Furthermore, “If you were to exceed 1.5 C degrees warming, the case for ambitious action is
strengthened rather than weakened,” says Jim Skea, current chair of the IPCC. That’s because
1.5 C was never the finish line; it is (hopefully) the turnaround point. Human civilization
depends on a stable climate, and to achieve that we have to stop the heating, and then bend the
temperature curve back down. As environmental scientist Johan Rockström tweeted in 2022: “I
just get tired...Tired of hearing that 1.5°C is a ‘target’ or ‘goal’. IT IS NOT. It is a limit. The only
real goal is zero degrees Celsius.”

This is why declarations that 1.5 C is dead make no sense. Global temperature limits don’t die if
we surpass them. People do.

In 2022 the IPCC stated that it was “almost inevitable that we will temporarily exceed [the 1.5
degrees C] temperature threshold but could return to below it by the end of the century,” with
carbon removal from the atmosphere and other drawdown techniques. In the fall of 2023 the
International Energy Association released its latest Net Zero Roadmap, which framed the future
slightly more optimistically, saying that there is a “narrow but feasible” possibility of holding
warming to 1.5 C. More reports will come, and we should read them, even if (especially if) the
information they deliver is terrifying. But we should use that information as motivation, not as an
excuse to blithely write off the effort to save millions of lives.

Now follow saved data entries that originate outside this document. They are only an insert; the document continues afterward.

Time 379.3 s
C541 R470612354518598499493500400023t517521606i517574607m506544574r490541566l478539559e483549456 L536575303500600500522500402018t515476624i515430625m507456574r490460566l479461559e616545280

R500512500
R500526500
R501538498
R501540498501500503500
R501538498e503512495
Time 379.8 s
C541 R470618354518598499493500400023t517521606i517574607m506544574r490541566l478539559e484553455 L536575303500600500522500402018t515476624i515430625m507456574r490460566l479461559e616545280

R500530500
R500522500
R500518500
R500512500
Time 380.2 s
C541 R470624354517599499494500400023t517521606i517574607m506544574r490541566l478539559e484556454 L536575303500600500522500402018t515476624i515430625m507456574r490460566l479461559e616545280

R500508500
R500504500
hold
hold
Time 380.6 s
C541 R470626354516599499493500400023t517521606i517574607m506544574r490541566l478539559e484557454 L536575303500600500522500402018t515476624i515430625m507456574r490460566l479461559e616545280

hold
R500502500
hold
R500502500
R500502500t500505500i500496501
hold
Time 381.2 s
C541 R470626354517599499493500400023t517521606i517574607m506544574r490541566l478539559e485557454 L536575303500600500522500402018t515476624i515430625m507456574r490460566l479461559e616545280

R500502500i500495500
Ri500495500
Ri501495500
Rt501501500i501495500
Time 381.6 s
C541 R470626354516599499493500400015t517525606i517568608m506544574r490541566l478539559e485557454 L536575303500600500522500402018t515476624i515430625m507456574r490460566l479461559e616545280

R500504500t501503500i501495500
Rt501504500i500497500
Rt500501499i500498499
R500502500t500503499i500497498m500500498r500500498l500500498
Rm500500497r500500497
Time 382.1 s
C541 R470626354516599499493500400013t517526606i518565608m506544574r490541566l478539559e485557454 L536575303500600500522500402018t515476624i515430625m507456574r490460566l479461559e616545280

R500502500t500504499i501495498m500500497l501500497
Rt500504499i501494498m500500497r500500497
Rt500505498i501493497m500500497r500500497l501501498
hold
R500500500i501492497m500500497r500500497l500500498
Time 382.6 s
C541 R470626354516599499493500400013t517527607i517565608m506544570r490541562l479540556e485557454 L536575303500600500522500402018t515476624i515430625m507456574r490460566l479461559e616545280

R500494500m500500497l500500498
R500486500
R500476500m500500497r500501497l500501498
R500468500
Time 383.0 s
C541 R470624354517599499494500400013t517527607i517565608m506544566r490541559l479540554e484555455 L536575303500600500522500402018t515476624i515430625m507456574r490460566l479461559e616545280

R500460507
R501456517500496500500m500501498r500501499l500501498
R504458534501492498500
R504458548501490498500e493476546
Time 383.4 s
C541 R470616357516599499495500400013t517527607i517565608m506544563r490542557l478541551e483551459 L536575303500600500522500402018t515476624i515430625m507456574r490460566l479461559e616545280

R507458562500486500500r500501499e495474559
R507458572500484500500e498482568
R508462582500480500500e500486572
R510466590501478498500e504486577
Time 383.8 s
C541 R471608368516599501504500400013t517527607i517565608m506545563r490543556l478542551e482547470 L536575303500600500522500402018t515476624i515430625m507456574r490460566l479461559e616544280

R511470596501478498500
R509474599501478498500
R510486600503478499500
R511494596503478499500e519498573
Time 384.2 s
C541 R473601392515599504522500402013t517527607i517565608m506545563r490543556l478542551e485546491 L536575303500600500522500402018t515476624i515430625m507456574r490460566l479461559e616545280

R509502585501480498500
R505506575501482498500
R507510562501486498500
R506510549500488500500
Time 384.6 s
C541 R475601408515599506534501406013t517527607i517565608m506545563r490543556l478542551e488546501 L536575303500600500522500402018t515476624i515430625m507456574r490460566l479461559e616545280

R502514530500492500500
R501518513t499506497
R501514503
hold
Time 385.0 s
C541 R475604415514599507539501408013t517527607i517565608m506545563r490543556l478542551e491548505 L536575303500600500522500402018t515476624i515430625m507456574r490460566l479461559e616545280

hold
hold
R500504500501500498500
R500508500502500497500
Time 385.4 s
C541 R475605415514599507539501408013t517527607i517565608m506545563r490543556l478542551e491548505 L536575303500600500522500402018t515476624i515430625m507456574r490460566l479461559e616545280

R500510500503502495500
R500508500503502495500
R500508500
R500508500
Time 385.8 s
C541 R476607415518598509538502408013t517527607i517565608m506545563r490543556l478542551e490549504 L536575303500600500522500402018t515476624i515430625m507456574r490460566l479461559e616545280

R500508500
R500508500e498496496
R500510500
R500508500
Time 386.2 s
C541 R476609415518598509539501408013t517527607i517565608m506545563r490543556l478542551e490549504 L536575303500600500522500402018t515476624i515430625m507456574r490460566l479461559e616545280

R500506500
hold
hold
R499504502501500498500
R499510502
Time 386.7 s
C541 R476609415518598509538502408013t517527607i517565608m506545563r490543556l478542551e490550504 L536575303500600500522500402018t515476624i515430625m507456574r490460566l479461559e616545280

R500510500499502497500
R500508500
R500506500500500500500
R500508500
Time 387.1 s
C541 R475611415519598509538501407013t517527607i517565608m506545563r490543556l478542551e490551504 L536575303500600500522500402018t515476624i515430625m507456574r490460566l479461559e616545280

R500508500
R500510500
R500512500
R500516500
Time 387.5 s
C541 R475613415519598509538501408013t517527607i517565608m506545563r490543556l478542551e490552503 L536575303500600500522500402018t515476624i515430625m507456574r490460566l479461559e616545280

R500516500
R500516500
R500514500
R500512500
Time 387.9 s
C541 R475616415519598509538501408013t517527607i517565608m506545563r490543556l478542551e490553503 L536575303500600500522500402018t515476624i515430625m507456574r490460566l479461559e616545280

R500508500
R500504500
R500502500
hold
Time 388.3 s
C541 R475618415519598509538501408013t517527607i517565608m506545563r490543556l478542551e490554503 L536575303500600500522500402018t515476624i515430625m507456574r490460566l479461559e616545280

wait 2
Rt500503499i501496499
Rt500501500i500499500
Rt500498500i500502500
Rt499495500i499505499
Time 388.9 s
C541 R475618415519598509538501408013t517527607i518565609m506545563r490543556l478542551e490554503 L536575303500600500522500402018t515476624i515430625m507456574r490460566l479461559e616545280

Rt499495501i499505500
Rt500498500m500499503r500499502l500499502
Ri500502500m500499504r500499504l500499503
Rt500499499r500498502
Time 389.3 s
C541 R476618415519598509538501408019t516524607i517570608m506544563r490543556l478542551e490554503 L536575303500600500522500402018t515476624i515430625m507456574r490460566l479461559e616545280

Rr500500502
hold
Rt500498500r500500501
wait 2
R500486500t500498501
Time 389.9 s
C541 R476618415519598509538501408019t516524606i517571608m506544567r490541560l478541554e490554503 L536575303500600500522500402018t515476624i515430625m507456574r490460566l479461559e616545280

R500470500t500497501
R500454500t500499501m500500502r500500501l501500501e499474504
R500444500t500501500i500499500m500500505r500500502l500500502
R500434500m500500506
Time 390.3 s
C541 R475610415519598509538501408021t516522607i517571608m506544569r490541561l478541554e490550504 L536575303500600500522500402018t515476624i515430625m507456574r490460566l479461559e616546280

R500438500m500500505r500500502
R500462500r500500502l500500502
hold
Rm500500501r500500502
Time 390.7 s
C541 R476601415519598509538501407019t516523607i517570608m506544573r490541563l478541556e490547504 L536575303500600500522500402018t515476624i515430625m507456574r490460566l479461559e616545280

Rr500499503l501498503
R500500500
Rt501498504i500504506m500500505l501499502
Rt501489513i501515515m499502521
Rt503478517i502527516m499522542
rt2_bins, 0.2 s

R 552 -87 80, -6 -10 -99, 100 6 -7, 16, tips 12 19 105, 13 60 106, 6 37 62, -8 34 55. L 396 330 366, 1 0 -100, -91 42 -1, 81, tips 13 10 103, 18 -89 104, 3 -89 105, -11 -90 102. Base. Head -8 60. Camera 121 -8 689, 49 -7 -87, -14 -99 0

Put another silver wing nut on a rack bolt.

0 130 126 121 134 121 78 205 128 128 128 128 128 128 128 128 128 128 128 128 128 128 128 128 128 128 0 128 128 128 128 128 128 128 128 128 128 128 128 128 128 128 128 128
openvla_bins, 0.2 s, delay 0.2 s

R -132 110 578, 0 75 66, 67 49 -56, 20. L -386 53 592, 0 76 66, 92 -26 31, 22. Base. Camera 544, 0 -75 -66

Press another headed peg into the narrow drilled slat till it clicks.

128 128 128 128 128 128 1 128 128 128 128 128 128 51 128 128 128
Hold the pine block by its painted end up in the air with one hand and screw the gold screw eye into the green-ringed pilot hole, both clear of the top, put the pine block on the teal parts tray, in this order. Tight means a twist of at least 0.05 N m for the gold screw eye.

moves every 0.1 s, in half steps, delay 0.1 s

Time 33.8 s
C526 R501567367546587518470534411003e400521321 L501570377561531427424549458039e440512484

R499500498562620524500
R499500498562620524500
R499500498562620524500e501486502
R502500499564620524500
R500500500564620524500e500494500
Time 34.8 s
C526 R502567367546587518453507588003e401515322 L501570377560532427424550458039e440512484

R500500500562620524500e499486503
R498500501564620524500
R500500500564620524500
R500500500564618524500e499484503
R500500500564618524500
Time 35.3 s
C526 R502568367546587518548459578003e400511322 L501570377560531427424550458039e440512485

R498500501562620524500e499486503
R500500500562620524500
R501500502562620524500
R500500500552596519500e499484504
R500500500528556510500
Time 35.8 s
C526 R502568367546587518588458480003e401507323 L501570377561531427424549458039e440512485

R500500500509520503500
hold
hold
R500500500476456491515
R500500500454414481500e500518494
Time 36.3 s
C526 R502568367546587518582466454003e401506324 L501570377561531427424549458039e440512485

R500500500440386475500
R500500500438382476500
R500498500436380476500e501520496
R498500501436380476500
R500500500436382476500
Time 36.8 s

This is the power of the “never surrender” paradigm; it can help us find agency within this
overwhelming crisis. When it’s clear that it’s your home, your community, your life on the line,
you act. You don’t ask “What are the chances?” but rather “How can I help?” You don’t just
pursue effort—you find it. And that effort does some good, even if it isn't enough.

As dire as our situation appears to be today, in the future, we’ll look back and see people who
had choices. No one will care about what we thought we could or couldn’t do; all that will matter
is what we actually did. Working relentlessly to limit global temperature rise to 1.5 degrees C—
even if we temporarily surpass it—is choosing to reduce suffering for people and life on the
planet as a whole. It’s hard to imagine any scenario in which that is not the right thing to do.